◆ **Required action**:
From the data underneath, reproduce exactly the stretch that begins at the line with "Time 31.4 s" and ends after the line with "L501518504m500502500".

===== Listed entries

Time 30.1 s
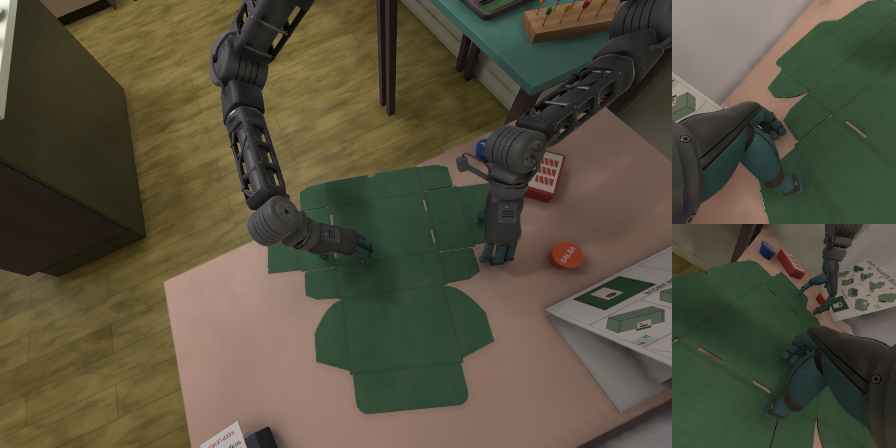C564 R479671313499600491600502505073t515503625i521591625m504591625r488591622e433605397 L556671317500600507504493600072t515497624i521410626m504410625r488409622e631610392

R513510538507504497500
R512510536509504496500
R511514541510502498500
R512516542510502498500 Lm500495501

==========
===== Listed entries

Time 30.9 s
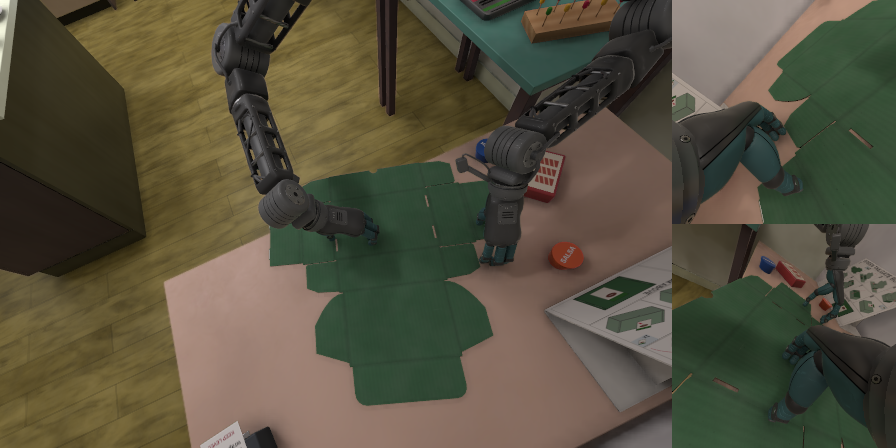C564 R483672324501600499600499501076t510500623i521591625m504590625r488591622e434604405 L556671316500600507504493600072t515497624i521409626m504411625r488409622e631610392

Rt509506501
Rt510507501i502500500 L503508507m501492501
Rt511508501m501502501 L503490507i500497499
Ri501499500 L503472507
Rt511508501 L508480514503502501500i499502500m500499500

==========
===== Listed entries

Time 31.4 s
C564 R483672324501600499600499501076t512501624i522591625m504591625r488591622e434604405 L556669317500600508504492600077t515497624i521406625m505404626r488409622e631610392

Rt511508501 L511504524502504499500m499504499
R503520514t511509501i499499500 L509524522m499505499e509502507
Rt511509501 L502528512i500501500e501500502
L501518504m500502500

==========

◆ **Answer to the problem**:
Time 31.4 s
C564 R483672324501600499600499501076t512501624i522591625m504591625r488591622e434604405 L556669317500600508504492600077t515497624i521406625m505404626r488409622e631610392

Rt511508501 L511504524502504499500m499504499
R503520514t511509501i499499500 L509524522m499505499e509502507
Rt511509501 L502528512i500501500e501500502
L501518504m500502500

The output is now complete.